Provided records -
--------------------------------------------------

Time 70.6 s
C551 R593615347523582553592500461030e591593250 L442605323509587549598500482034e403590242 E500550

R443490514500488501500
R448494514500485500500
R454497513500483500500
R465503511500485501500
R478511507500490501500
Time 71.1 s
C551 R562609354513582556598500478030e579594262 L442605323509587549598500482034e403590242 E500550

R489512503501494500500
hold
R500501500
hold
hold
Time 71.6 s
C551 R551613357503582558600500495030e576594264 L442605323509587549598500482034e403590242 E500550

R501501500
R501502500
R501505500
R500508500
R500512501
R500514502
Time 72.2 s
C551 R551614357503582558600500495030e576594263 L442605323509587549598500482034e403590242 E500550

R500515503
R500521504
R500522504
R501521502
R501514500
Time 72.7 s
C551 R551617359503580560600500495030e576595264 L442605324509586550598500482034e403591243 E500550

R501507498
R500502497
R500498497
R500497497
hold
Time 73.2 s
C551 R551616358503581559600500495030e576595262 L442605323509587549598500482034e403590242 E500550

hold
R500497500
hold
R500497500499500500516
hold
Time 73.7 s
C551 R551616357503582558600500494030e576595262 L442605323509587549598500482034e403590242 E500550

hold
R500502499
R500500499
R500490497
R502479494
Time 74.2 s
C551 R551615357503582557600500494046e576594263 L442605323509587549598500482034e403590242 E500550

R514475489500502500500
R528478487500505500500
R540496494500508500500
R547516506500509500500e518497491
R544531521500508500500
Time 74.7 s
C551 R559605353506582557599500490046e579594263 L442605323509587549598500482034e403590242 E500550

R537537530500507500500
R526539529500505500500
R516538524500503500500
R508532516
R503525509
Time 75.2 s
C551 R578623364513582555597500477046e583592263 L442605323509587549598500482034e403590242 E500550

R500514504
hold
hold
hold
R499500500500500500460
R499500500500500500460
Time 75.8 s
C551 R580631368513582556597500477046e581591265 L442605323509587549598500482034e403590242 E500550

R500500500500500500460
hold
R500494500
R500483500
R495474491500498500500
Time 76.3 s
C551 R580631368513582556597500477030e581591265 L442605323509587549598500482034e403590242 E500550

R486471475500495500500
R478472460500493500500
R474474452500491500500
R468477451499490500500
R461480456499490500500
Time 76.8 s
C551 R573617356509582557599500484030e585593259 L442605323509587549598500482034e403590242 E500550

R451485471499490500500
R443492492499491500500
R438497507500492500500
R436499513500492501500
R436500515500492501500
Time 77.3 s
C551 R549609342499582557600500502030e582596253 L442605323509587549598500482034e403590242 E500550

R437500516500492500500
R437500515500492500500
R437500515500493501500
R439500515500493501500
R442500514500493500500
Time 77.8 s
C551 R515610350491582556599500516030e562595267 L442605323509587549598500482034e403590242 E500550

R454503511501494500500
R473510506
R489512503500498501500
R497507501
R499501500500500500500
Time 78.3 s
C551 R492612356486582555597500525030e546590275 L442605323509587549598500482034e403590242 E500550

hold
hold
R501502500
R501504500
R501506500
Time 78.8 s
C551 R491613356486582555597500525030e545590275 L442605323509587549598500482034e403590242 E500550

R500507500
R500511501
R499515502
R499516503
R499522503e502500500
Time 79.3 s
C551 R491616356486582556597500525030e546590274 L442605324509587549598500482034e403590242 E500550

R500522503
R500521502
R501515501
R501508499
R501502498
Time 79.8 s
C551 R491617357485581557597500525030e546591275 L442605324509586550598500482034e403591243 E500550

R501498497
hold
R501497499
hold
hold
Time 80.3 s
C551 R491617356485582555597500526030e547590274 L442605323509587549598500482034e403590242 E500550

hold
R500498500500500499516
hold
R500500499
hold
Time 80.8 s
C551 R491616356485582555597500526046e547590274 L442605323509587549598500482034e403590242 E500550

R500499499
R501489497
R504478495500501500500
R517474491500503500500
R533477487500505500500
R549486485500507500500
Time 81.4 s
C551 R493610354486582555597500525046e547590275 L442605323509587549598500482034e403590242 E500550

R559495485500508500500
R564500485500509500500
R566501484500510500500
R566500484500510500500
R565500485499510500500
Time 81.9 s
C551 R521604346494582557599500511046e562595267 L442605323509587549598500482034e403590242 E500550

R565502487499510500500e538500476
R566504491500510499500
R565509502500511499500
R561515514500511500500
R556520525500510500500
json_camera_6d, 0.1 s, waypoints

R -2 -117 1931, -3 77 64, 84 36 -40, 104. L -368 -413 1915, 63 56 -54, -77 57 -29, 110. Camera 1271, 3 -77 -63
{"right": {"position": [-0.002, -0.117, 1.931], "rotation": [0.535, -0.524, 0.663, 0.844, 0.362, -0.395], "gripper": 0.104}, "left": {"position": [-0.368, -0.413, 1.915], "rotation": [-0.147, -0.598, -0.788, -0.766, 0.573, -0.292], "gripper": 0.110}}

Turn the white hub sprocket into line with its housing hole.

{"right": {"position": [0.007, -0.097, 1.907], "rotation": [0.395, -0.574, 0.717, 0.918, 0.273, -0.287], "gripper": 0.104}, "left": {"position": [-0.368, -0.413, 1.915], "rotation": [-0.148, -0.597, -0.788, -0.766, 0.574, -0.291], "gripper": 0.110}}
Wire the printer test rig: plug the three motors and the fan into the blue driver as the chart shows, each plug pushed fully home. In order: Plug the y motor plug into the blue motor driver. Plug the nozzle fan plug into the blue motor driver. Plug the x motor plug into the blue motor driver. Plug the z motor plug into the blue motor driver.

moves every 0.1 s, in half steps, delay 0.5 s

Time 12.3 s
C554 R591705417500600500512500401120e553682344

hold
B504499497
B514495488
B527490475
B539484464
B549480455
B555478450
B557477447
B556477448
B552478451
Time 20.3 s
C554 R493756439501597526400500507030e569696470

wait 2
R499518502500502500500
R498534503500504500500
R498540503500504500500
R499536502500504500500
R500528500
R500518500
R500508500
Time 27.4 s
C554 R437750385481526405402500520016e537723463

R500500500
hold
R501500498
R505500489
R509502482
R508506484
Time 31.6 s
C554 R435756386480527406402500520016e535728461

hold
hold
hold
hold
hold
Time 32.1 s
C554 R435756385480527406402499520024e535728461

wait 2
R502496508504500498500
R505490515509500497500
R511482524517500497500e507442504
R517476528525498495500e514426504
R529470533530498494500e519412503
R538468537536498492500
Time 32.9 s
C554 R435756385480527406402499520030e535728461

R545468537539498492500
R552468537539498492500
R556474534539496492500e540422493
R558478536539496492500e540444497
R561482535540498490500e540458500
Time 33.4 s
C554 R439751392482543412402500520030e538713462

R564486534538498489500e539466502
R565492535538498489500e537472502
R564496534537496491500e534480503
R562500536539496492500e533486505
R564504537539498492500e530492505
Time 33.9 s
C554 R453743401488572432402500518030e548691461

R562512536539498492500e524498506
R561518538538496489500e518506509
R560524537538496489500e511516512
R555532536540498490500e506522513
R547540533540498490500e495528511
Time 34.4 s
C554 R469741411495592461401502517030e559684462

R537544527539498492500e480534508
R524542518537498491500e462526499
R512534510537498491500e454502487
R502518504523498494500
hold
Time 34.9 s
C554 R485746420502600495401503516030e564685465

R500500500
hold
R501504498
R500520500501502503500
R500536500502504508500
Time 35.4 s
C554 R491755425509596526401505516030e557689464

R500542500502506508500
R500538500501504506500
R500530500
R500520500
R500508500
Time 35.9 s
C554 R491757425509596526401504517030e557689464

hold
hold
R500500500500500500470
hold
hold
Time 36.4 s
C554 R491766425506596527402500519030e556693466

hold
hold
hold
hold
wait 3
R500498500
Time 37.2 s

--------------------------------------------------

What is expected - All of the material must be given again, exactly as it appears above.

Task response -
Time 70.6 s
C551 R593615347523582553592500461030e591593250 L442605323509587549598500482034e403590242 E500550

R443490514500488501500
R448494514500485500500
R454497513500483500500
R465503511500485501500
R478511507500490501500
Time 71.1 s
C551 R562609354513582556598500478030e579594262 L442605323509587549598500482034e403590242 E500550

R489512503501494500500
hold
R500501500
hold
hold
Time 71.6 s
C551 R551613357503582558600500495030e576594264 L442605323509587549598500482034e403590242 E500550

R501501500
R501502500
R501505500
R500508500
R500512501
R500514502
Time 72.2 s
C551 R551614357503582558600500495030e576594263 L442605323509587549598500482034e403590242 E500550

R500515503
R500521504
R500522504
R501521502
R501514500
Time 72.7 s
C551 R551617359503580560600500495030e576595264 L442605324509586550598500482034e403591243 E500550

R501507498
R500502497
R500498497
R500497497
hold
Time 73.2 s
C551 R551616358503581559600500495030e576595262 L442605323509587549598500482034e403590242 E500550

hold
R500497500
hold
R500497500499500500516
hold
Time 73.7 s
C551 R551616357503582558600500494030e576595262 L442605323509587549598500482034e403590242 E500550

hold
R500502499
R500500499
R500490497
R502479494
Time 74.2 s
C551 R551615357503582557600500494046e576594263 L442605323509587549598500482034e403590242 E500550

R514475489500502500500
R528478487500505500500
R540496494500508500500
R547516506500509500500e518497491
R544531521500508500500
Time 74.7 s
C551 R559605353506582557599500490046e579594263 L442605323509587549598500482034e403590242 E500550

R537537530500507500500
R526539529500505500500
R516538524500503500500
R508532516
R503525509
Time 75.2 s
C551 R578623364513582555597500477046e583592263 L442605323509587549598500482034e403590242 E500550

R500514504
hold
hold
hold
R499500500500500500460
R499500500500500500460
Time 75.8 s
C551 R580631368513582556597500477046e581591265 L442605323509587549598500482034e403590242 E500550

R500500500500500500460
hold
R500494500
R500483500
R495474491500498500500
Time 76.3 s
C551 R580631368513582556597500477030e581591265 L442605323509587549598500482034e403590242 E500550

R486471475500495500500
R478472460500493500500
R474474452500491500500
R468477451499490500500
R461480456499490500500
Time 76.8 s
C551 R573617356509582557599500484030e585593259 L442605323509587549598500482034e403590242 E500550

R451485471499490500500
R443492492499491500500
R438497507500492500500
R436499513500492501500
R436500515500492501500
Time 77.3 s
C551 R549609342499582557600500502030e582596253 L442605323509587549598500482034e403590242 E500550

R437500516500492500500
R437500515500492500500
R437500515500493501500
R439500515500493501500
R442500514500493500500
Time 77.8 s
C551 R515610350491582556599500516030e562595267 L442605323509587549598500482034e403590242 E500550

R454503511501494500500
R473510506
R489512503500498501500
R497507501
R499501500500500500500
Time 78.3 s
C551 R492612356486582555597500525030e546590275 L442605323509587549598500482034e403590242 E500550

hold
hold
R501502500
R501504500
R501506500
Time 78.8 s
C551 R491613356486582555597500525030e545590275 L442605323509587549598500482034e403590242 E500550

R500507500
R500511501
R499515502
R499516503
R499522503e502500500
Time 79.3 s
C551 R491616356486582556597500525030e546590274 L442605324509587549598500482034e403590242 E500550

R500522503
R500521502
R501515501
R501508499
R501502498
Time 79.8 s
C551 R491617357485581557597500525030e546591275 L442605324509586550598500482034e403591243 E500550

R501498497
hold
R501497499
hold
hold
Time 80.3 s
C551 R491617356485582555597500526030e547590274 L442605323509587549598500482034e403590242 E500550

hold
R500498500500500499516
hold
R500500499
hold
Time 80.8 s
C551 R491616356485582555597500526046e547590274 L442605323509587549598500482034e403590242 E500550

R500499499
R501489497
R504478495500501500500
R517474491500503500500
R533477487500505500500
R549486485500507500500
Time 81.4 s
C551 R493610354486582555597500525046e547590275 L442605323509587549598500482034e403590242 E500550

R559495485500508500500
R564500485500509500500
R566501484500510500500
R566500484500510500500
R565500485499510500500
Time 81.9 s
C551 R521604346494582557599500511046e562595267 L442605323509587549598500482034e403590242 E500550

R565502487499510500500e538500476
R566504491500510499500
R565509502500511499500
R561515514500511500500
R556520525500510500500
json_camera_6d, 0.1 s, waypoints

R -2 -117 1931, -3 77 64, 84 36 -40, 104. L -368 -413 1915, 63 56 -54, -77 57 -29, 110. Camera 1271, 3 -77 -63
{"right": {"position": [-0.002, -0.117, 1.931], "rotation": [0.535, -0.524, 0.663, 0.844, 0.362, -0.395], "gripper": 0.104}, "left": {"position": [-0.368, -0.413, 1.915], "rotation": [-0.147, -0.598, -0.788, -0.766, 0.573, -0.292], "gripper": 0.110}}

Turn the white hub sprocket into line with its housing hole.

{"right": {"position": [0.007, -0.097, 1.907], "rotation": [0.395, -0.574, 0.717, 0.918, 0.273, -0.287], "gripper": 0.104}, "left": {"position": [-0.368, -0.413, 1.915], "rotation": [-0.148, -0.597, -0.788, -0.766, 0.574, -0.291], "gripper": 0.110}}
Wire the printer test rig: plug the three motors and the fan into the blue driver as the chart shows, each plug pushed fully home. In order: Plug the y motor plug into the blue motor driver. Plug the nozzle fan plug into the blue motor driver. Plug the x motor plug into the blue motor driver. Plug the z motor plug into the blue motor driver.

moves every 0.1 s, in half steps, delay 0.5 s

Time 12.3 s
C554 R591705417500600500512500401120e553682344

hold
B504499497
B514495488
B527490475
B539484464
B549480455
B555478450
B557477447
B556477448
B552478451
Time 20.3 s
C554 R493756439501597526400500507030e569696470

wait 2
R499518502500502500500
R498534503500504500500
R498540503500504500500
R499536502500504500500
R500528500
R500518500
R500508500
Time 27.4 s
C554 R437750385481526405402500520016e537723463

R500500500
hold
R501500498
R505500489
R509502482
R508506484
Time 31.6 s
C554 R435756386480527406402500520016e535728461

hold
hold
hold
hold
hold
Time 32.1 s
C554 R435756385480527406402499520024e535728461

wait 2
R502496508504500498500
R505490515509500497500
R511482524517500497500e507442504
R517476528525498495500e514426504
R529470533530498494500e519412503
R538468537536498492500
Time 32.9 s
C554 R435756385480527406402499520030e535728461

R545468537539498492500
R552468537539498492500
R556474534539496492500e540422493
R558478536539496492500e540444497
R561482535540498490500e540458500
Time 33.4 s
C554 R439751392482543412402500520030e538713462

R564486534538498489500e539466502
R565492535538498489500e537472502
R564496534537496491500e534480503
R562500536539496492500e533486505
R564504537539498492500e530492505
Time 33.9 s
C554 R453743401488572432402500518030e548691461

R562512536539498492500e524498506
R561518538538496489500e518506509
R560524537538496489500e511516512
R555532536540498490500e506522513
R547540533540498490500e495528511
Time 34.4 s
C554 R469741411495592461401502517030e559684462

R537544527539498492500e480534508
R524542518537498491500e462526499
R512534510537498491500e454502487
R502518504523498494500
hold
Time 34.9 s
C554 R485746420502600495401503516030e564685465

R500500500
hold
R501504498
R500520500501502503500
R500536500502504508500
Time 35.4 s
C554 R491755425509596526401505516030e557689464

R500542500502506508500
R500538500501504506500
R500530500
R500520500
R500508500
Time 35.9 s
C554 R491757425509596526401504517030e557689464

hold
hold
R500500500500500500470
hold
hold
Time 36.4 s
C554 R491766425506596527402500519030e556693466

hold
hold
hold
hold
wait 3
R500498500
Time 37.2 s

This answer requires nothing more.